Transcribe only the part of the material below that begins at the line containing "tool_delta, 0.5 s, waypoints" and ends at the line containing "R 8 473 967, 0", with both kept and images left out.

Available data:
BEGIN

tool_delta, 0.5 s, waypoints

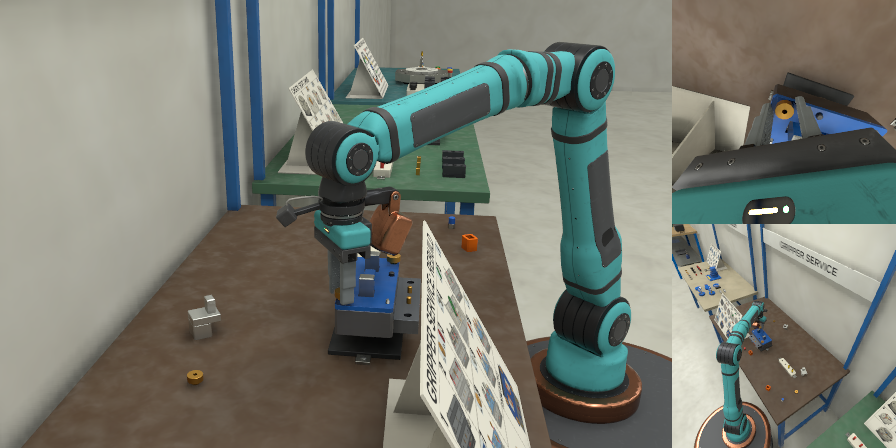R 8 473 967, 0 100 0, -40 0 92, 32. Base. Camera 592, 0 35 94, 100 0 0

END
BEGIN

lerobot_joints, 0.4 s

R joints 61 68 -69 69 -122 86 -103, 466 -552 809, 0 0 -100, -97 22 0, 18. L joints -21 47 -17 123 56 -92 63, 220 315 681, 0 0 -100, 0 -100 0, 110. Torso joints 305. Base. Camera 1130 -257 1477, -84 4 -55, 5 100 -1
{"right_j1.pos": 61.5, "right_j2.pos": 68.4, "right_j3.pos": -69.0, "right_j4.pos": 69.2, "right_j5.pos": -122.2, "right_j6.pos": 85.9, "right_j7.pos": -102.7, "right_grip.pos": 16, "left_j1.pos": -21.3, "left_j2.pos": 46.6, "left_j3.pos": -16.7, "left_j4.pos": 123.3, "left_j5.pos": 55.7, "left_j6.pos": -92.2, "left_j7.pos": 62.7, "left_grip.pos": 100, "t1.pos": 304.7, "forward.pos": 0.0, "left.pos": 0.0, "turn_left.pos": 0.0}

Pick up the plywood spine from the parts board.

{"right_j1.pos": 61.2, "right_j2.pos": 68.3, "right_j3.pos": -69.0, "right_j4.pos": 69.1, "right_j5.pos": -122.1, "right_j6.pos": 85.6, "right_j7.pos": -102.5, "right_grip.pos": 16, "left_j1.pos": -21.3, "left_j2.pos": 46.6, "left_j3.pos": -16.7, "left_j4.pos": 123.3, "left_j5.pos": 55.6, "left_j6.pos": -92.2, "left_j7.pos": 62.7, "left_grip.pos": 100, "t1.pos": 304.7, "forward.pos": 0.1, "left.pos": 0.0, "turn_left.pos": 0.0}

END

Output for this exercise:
tool_delta, 0.5 s, waypoints

R 8 473 967, 0 100 0, -40 0 92, 32. Base. Camera 592, 0 35 94, 100 0 0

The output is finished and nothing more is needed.